Khazen

MICHAEL ASTOR, Associated Press Writer Fri Oct 12, 12:47 PM ET, RIO DE JANEIRO, Brazil – Brazil’s Supreme Court denied a Lebanese request to extradite a fugitive banker accused of a multimillion-dollar bank fraud and wanted for questioning in the assassination of former Lebanese Prime Minister Rafik Hariri.

Victor Mauad, attorney for Rana Koleilat, said Friday his client is waiting for her passport to be returned and that she had been given eight days to leave the country once it is. "She doesn’t know where she will go yet, probably some country in Europe," Mauad said in a telephone interview, adding his client has both British and Lebanese citizenship. "She’s looking for a safe place. She’s worried for her life."

Koleilat was jailed on fraud charges in Lebanon in 2004, but fled the country. She was arrested in Sao Paulo  on March 12, 2006, for allegedly trying to bribe police officers who located her for Interpol. Police said at the time she offered a US$200,000 (euro140,000) bribe for her freedom. Mauad said she had been acquitted of the Brazilian bribery charges and was released from jail Wednesday. He declined to say where she was staying because she fears for her safety.

In April, a Unitged Nations panel investigating Hariri’s assassination interrogated her for about five hours at federal police headquarters in Sao Paulo, but police did not release information about the interrogation.

The U.N. commission is investigating what Koleilat knows about February 2005 truck bombing that killed Hariri and 22 others and whether money that disappeared from the Al-Madina Bank where she worked was used to finance the attack in Beirut.

Koleilat has said she knows nothing about the missing money or the assassination.

A statement posted on the court’s Web site said the unanimous decision was based on the lack of extradition treaty between Brazil and Lebanon. There was no one at the court Friday to comment on the decision because of a national holiday.

An initial U.N. investigation into Hariri’s assassination implicated the Syrian and Lebanese intelligence services. Syria denied involvement, but four pro-Syrian Lebanese generals were charged and are in custody.
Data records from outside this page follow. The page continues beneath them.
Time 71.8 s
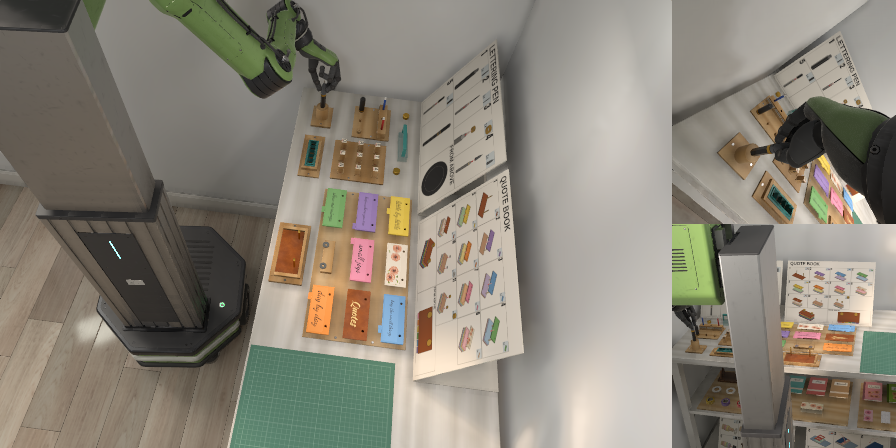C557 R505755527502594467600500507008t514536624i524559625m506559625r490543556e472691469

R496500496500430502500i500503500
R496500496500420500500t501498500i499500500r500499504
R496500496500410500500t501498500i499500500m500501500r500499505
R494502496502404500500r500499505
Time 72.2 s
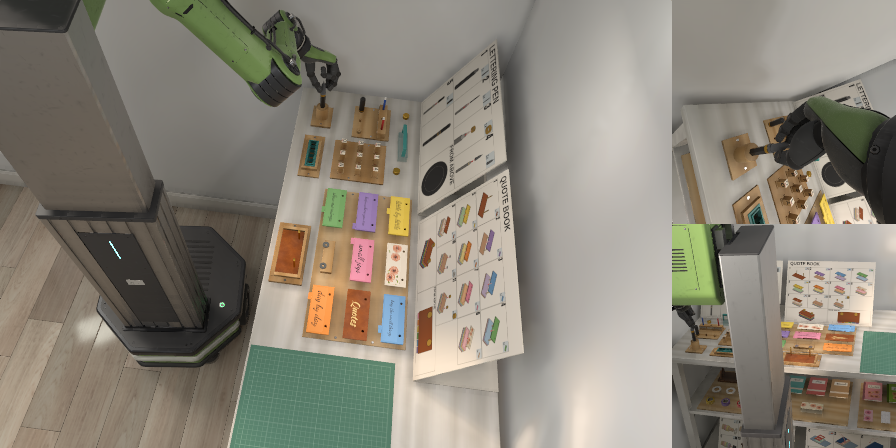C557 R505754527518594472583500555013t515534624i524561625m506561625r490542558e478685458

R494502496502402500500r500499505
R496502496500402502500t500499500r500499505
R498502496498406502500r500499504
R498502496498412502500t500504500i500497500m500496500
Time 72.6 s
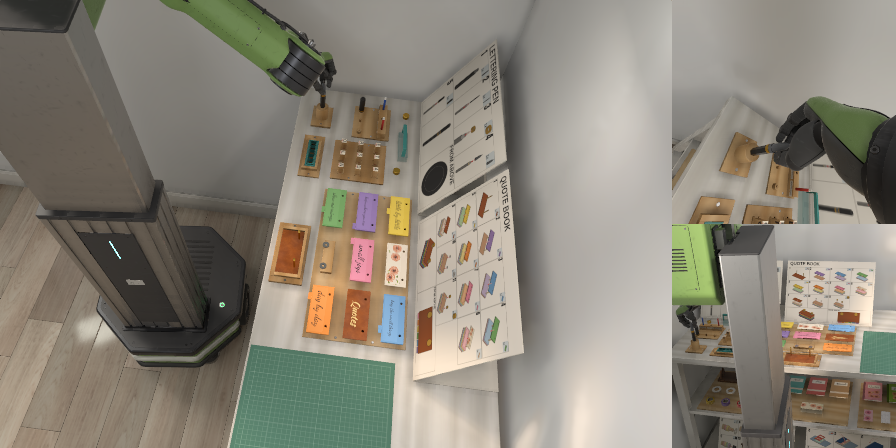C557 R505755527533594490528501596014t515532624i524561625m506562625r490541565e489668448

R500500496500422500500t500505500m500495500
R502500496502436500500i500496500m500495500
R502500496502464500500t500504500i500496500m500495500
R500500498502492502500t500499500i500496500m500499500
Hariri was seen as an opponent of Syrian influence in Lebanon.

Koleilat became the celebrity center of a scandal in July 2003 when Lebanon’s Central Bank detected a cash deficit of more than US$300 million (euro265 million) and took control of Al-Madina.

She had reportedly handed out expensive cars, apartments and houses to powerful people in Lebanon and in Syria. Her influence even spread to jail in Lebanon, where she reportedly had her cell painted and refurbished and ordered takeout food.